Cliburn Hall, with its deer-park, terraced walks and pleasure grounds, had fallen into decay before the end of the last century, and has since undergone many changes to fit it for the purpose of a modern farm house. Taylor (Manorial Halls of Westmoreland, p. 253) says: “Since the traces of foundation walls surrounding the Hall, and from the extensive range of buildings that are attached to it, this must, in the time of Richard Cleburne, have been a place of very considerable importance.” It was rebuilt in 1567, by the said Richard (who married the heiress of Kirkbride), upon the site of an earlier structure, or on the foundations of the ancient fortalice or “Pele of Cliburn,” for the 13th century donjon or keep remains. This massive tower contains three stories, and its upper part “carried the battlemented parapet which was removed within the memory of the present tenant, when the new roof was put on.” (p. 254.) And again, at p. 252, he says: “With the successor of Thomas Cleburn ended the race of Cleburn at Cliburn, and the Hall manor passed to the family of Louther. One of the sons went over to Ireland and founded the important family of the Cleburne of Ballycollaton in Tipperary. In the ancient church of Kilbarron there is a memorial flagstone to this William Cleburn of Ballycollaton, second son of Thomas, ob. 1684.” The descendants of this family are still benefactors of the Church of Cleburn, but the great vault at Kilbarron continues to be the burial place of the race.[4]
Notes
[1] Manor: Single manors in one county were frequently entered in the Domesday (for convenience) under other shires; as, for instance, Torhilmenstone in Gloucestershire is entered under Hertfordshire; Lapley, in Northamptonshire, under Essex. See Ellis’s Introduction to Domesday, fol. 180; and Freeman’s Norman Conq., I., 444.

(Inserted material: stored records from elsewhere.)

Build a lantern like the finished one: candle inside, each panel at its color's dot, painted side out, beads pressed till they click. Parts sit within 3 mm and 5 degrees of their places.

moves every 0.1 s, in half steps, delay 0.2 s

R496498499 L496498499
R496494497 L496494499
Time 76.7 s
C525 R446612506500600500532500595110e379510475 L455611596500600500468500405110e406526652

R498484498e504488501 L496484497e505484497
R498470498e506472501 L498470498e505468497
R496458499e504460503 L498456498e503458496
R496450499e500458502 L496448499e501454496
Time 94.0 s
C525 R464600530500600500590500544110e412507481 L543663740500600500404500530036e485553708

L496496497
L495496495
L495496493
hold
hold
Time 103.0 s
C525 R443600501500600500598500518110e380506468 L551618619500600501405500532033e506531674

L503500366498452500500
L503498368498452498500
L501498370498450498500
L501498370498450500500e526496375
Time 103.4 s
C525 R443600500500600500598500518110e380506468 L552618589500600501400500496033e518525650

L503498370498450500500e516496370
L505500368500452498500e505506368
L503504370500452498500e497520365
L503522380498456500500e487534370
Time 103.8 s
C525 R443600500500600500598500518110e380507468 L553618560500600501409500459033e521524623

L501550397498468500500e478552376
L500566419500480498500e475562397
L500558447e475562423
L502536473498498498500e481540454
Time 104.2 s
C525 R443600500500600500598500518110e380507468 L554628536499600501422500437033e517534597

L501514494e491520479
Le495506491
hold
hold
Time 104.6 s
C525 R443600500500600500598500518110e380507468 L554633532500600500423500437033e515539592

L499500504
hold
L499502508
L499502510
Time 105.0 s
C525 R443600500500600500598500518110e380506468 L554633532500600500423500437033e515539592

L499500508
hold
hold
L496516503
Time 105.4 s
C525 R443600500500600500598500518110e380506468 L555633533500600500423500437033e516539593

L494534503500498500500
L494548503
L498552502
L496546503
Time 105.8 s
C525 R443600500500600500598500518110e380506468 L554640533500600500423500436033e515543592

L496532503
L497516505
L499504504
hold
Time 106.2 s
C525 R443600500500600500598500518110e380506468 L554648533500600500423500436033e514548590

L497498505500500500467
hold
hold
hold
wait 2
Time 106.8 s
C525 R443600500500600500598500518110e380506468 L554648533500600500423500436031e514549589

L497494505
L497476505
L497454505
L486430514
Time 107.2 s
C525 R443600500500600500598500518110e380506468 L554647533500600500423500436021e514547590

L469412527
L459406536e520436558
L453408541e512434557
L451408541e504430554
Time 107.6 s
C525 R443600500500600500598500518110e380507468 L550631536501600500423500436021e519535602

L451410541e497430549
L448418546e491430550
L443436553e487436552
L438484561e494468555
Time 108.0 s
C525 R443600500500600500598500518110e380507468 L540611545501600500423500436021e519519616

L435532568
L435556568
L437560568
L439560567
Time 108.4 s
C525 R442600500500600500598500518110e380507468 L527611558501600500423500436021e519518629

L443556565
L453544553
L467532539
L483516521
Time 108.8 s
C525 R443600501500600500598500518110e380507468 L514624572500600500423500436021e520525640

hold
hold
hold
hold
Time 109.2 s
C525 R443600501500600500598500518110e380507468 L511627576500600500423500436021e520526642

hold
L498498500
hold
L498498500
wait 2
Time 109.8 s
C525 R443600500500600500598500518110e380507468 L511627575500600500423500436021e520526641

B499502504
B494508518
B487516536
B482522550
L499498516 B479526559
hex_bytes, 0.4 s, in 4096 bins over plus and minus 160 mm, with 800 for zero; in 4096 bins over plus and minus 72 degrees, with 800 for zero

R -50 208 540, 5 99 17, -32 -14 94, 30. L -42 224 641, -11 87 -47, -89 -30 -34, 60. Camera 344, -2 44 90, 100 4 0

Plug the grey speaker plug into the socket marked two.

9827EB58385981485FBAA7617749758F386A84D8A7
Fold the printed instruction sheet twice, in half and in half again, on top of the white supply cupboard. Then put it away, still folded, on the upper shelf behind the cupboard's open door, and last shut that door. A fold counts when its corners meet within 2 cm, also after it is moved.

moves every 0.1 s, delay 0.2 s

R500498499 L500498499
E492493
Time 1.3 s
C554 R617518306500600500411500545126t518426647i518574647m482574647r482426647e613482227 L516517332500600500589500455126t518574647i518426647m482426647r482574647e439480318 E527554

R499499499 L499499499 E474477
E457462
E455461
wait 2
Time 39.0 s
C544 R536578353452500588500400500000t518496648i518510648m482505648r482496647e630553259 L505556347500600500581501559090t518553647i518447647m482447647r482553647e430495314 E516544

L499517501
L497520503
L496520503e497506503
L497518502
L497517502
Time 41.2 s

[2] Clifton: Part of Cliburn was known as “Cliburn-Clifton” and is accounted for as such with the other moieties of “Tailbois-Clifton” and Hervey and Little Clifton.
[3] Franceys: Probably descended from the Francigena who held five carncates of land in Cliburn of Robert de Veci. (Domesday, p.234.) Hutchinson says (Hist. Cumb. ii., 378, and Gilpen MS.) that “John le Franceys of Warnel-Bank probably came over from Normandy with William de Vesci.” The Franceys of Meaburn ended in a daughter married to Vernon (15 Edw. iii.) and “John, son of Robert le Franceys of Clyburn who married Elizabeth dau. of the last Walter Tailbois of Cliburn. Tailbois m. 1423,10 Hen. V.”—Hist. West. 457, and Dugd. MSS.
[4] Race: “Nobiles,” says Coke, “sunt qui arma antecessorum suorum proferre possunt.”
“Princes or lords may flourish or may fade,
A breath can make them, as a breath has made.”
So Littré defines a noble as less than a gentleman: “Tout gentilhomme est noble, mais tout noble n’est pas gentilhomme; le prince fait des nobles, mais le sang fait des gentilhommes.”—Dict. de l’Acad.